No one, not even Ernie Banks, communicated the sheer joy of what it was like to be a big-league ballplayer the way Wilver Dornet Stargell did. I was in Atlanta in 1969 when he hit that 500-foot upper-deck home run, the second longest (after Willie McCovey's the same year) in the history of the park. The Braves' fans gave him a standing ovation; Stargell responded by tipping his cap as he rounded third, but also by shrugging and shaking his head as if to say, "Folks, don't ask me, 'cause I got no idea how I did that."

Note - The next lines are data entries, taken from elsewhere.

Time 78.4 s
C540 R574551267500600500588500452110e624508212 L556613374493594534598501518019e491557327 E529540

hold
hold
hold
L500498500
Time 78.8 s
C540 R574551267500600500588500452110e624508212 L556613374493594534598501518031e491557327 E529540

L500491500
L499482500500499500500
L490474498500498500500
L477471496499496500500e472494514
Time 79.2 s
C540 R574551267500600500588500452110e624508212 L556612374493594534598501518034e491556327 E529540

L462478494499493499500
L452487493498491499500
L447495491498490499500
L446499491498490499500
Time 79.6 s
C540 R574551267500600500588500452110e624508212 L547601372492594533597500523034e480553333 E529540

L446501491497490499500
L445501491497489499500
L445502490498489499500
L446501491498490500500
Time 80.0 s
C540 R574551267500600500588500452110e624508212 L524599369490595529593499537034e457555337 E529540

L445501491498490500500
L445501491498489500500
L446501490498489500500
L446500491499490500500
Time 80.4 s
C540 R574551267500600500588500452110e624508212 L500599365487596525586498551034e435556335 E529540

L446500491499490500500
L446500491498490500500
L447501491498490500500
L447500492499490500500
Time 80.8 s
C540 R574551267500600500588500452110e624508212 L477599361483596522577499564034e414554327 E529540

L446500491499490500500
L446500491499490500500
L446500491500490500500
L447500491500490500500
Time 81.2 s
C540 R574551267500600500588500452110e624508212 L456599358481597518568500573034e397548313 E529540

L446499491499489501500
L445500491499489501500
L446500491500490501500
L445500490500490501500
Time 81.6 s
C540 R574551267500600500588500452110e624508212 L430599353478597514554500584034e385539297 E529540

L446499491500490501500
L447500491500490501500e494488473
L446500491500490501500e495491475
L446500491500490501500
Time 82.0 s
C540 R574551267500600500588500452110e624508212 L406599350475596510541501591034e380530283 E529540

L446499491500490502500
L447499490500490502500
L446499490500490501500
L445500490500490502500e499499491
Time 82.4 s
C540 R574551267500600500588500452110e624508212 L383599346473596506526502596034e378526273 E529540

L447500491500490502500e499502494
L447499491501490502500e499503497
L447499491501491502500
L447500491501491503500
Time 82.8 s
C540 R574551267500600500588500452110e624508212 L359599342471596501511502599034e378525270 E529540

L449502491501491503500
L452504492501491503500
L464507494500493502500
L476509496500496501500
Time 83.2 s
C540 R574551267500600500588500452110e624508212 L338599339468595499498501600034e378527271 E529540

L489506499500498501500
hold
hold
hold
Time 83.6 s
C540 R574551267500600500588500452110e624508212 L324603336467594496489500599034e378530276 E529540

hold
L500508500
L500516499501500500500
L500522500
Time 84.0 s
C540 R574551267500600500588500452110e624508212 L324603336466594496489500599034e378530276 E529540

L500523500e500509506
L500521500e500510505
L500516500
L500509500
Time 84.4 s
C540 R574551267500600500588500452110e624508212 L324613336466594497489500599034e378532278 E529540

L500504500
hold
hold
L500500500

My favorite Willie Stargell story came from Marvin Miller, the man who founded the Major League Baseball Player's Association. During the '72 strike, Miller recalled, Willie took the opportunity during a break in negotiations to tell him, "Man, I don't know how you keep your temper when they talk all that trash. Where I come from, someone talks like that, you start flipping tables."

"I decided," says Miller, "to have some fun. I said, 'Willie, I have to be restrained. You don't. Feel free to speak your mind. In fact, I'd love to see you do it.' Stargell went back in and began shaking his finger in the face of their [management's] negotiators. At one point, he stood up, reached across the desk and did it. I swear, it had an effect. I could almost date the moment at which the owners began to wilt, and it was the day Willie Stargell began to cut loose."

I'll let Roger Angell's tribute stand: "the most admired and admirable player of his time."


By Allen Barra

Allen Barra is the author of "Inventing Wyatt Earp: His Life and Many Legends."